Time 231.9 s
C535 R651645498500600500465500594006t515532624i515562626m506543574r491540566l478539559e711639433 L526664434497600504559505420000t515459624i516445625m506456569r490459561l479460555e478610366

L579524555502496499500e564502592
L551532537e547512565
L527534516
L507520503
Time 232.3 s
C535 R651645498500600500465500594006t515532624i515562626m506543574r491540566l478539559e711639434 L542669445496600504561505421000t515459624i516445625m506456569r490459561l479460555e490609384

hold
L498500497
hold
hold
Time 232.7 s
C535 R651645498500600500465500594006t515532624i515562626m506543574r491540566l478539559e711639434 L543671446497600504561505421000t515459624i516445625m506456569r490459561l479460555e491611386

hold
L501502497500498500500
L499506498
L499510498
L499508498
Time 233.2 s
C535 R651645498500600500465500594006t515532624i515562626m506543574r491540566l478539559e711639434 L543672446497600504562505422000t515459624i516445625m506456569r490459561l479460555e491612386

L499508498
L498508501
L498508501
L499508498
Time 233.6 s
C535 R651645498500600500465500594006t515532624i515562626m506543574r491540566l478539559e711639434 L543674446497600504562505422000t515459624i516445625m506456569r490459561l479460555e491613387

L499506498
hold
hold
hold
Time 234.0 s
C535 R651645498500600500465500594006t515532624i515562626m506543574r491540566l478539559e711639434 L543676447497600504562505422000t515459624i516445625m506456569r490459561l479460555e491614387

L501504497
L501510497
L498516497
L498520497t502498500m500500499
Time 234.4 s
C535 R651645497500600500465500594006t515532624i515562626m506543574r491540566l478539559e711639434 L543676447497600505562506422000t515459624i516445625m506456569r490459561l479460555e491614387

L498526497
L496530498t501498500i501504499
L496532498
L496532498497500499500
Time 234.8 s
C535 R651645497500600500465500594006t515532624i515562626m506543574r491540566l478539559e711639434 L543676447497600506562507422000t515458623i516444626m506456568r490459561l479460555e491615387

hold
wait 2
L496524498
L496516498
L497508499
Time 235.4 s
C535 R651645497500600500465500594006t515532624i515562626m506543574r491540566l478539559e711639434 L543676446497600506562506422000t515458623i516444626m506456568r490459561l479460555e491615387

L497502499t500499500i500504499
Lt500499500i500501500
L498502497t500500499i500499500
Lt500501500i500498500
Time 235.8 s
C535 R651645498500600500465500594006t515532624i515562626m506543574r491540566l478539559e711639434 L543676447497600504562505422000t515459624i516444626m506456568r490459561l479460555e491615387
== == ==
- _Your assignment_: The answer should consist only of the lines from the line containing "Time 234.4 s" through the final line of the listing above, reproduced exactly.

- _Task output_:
Time 234.4 s
C535 R651645497500600500465500594006t515532624i515562626m506543574r491540566l478539559e711639434 L543676447497600505562506422000t515459624i516445625m506456569r490459561l479460555e491614387

L498526497
L496530498t501498500i501504499
L496532498
L496532498497500499500
Time 234.8 s
C535 R651645497500600500465500594006t515532624i515562626m506543574r491540566l478539559e711639434 L543676447497600506562507422000t515458623i516444626m506456568r490459561l479460555e491615387

hold
wait 2
L496524498
L496516498
L497508499
Time 235.4 s
C535 R651645497500600500465500594006t515532624i515562626m506543574r491540566l478539559e711639434 L543676446497600506562506422000t515458623i516444626m506456568r490459561l479460555e491615387

L497502499t500499500i500504499
Lt500499500i500501500
L498502497t500500499i500499500
Lt500501500i500498500
Time 235.8 s
C535 R651645498500600500465500594006t515532624i515562626m506543574r491540566l478539559e711639434 L543676447497600504562505422000t515459624i516444626m506456568r490459561l479460555e491615387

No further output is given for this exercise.